Tudo faria crer que uma preocupação política dessas, sexagenária, já deveria ter revertido o quadro de sofrimento de nossos meninos, mas sabemos que isso não aconteceu. As crianças morrem vítimas da violência policial (veja o recente relatório da Anistia Internacional, com foco no Brasil), morrem de doenças insignificantes, têm dificuldade de entrar na escola e, quando entram, de permanecer nela. Em nosso país, segundo a Unicef, 25% das crianças de 4 a 6 anos não frequentam a escola e 64% das pobres não o fazem durante a primeira infância. E mais: o Brasil ainda tem 535 mil crianças de 7 a 14 anos — faixa na qual 98% delas estão matriculadas — longe da sala de aula, das quais 60% são negras. Sobre os jovens negros e pobres, no Brasil ou não, o relho da inação bate mais forte.

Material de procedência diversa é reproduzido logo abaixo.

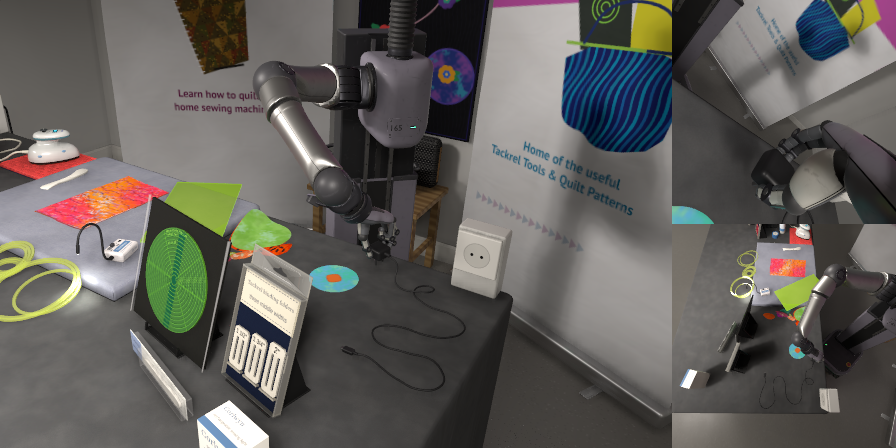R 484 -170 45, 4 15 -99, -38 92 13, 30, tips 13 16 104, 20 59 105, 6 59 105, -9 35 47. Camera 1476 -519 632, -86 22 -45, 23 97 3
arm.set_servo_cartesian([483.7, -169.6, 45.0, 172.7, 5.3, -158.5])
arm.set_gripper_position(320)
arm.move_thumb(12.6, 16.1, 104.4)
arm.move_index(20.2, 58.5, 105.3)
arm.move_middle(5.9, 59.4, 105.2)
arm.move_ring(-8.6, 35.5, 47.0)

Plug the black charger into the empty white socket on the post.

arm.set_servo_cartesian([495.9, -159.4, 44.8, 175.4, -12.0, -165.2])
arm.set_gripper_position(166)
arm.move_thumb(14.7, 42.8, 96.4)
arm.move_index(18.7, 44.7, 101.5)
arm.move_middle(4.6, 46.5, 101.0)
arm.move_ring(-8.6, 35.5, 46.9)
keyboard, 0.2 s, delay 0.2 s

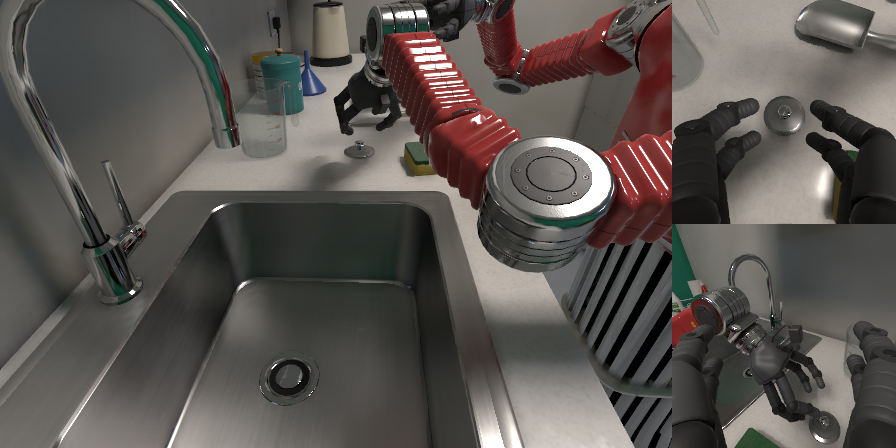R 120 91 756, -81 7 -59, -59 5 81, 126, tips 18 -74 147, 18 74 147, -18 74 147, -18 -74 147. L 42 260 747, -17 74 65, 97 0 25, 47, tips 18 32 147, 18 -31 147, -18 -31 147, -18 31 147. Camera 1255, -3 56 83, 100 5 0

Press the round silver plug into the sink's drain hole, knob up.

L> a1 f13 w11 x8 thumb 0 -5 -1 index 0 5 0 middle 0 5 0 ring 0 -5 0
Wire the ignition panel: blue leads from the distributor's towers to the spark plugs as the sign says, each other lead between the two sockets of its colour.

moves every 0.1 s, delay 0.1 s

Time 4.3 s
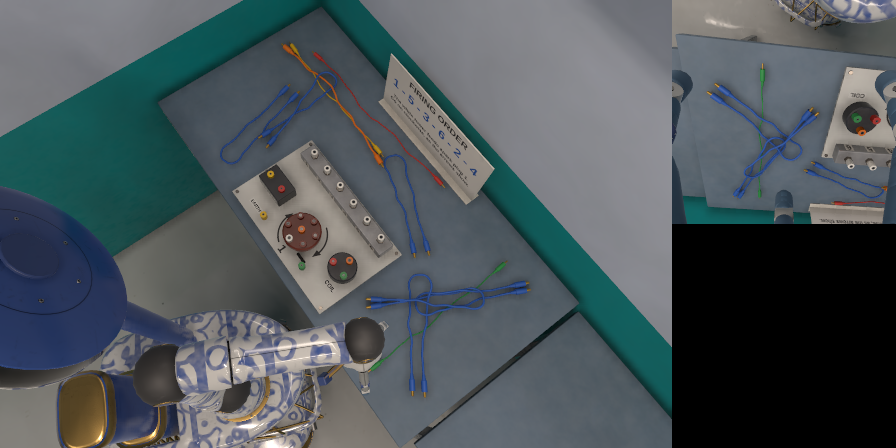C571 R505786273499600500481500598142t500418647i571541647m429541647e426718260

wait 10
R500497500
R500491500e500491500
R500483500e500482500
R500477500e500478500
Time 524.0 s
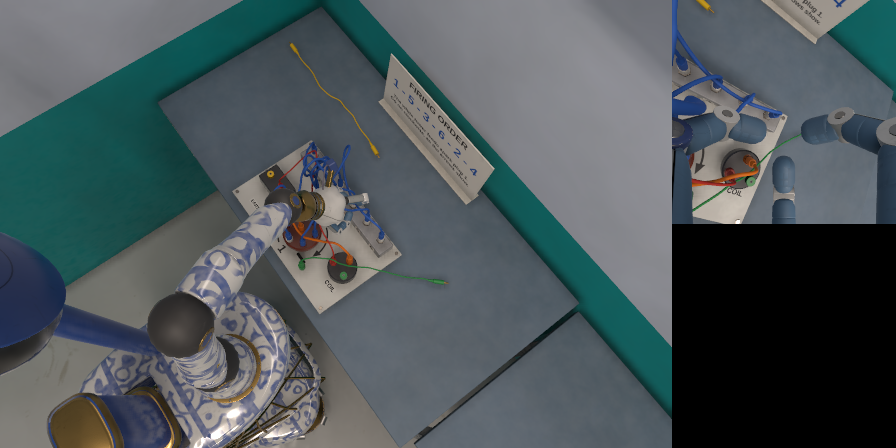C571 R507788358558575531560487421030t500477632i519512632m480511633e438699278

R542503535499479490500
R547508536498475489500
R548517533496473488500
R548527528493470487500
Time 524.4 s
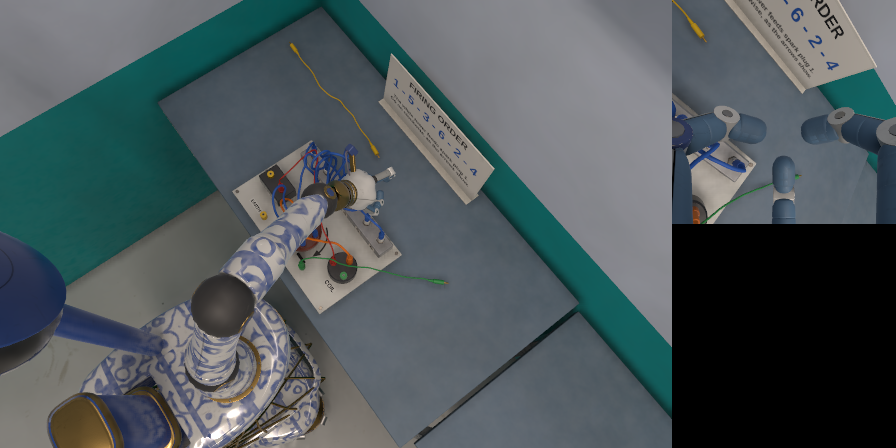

Não bastasse esse quadro de desamparo, as guerras que não cessam tornam o grave um ponto alocado no meio de uma escala que alcança o trágico. Debruce sobre as notícias da Síria, de onde a família de Aylan Kurdi, o garoto encontrado emborcado numa praia turca, tentava fugir. Imagine a situação do Afeganistão. Se o leitor não tem uma referência sobre o país, sugiro a leitura de “Terra e cinzas” (Estação Liberdade), de Atiq Rahimi, romance no qual é contada a história de uma longa jornada em que avô e neto buscam avisar ao filho do primeiro e pai do segundo que a vila em que viviam foi destruída por um bombardeio e, da família, apenas os dois sobreviveram. O menino é surdo, melhor, ficou surdo pelos bombardeios. A guerra era a dos anos 1980, e pelo Afeganistão de hoje passa outra guerra no lugar daquela. Como estarão as crianças, que insistem em nascer? A mesma preocupação se aplica às palestinas e, de outra maneira, às israelenses.


Se a África, em regiões conflagradas ou não, fez alguma coisa para suas crianças tendo em vista a lista da ONU, baseou-se apenas no rascunho do que ali era intenção. Sabemos da penúria de povos que sofrem, ao lado da pobreza, a violência de estados corruptos e a insanidade de grupos radicais como o Boko Haram, que, não por acaso, elegem como alvo preferencial de ataque as crianças, em especial as meninas. Ferir a inocência e apressar seu fim é uma orquestração bem pensada, cujo intuito é melhor não compreender.

Eu erraria a mão ao escrever a crônica, sabia disso desde a primeira frase. Todavia, neste ano da graça de nosso Senhor, ano que faz questão de não jogar o pó da maldade para baixo do tapete, não posso me dar ao luxo de cantarolar por aí o leve refrão de Michael Sullivan e Paulo Massadas: “Hoje é o seu dia / que dia mais feliz”.  A felicidade tem passado longe.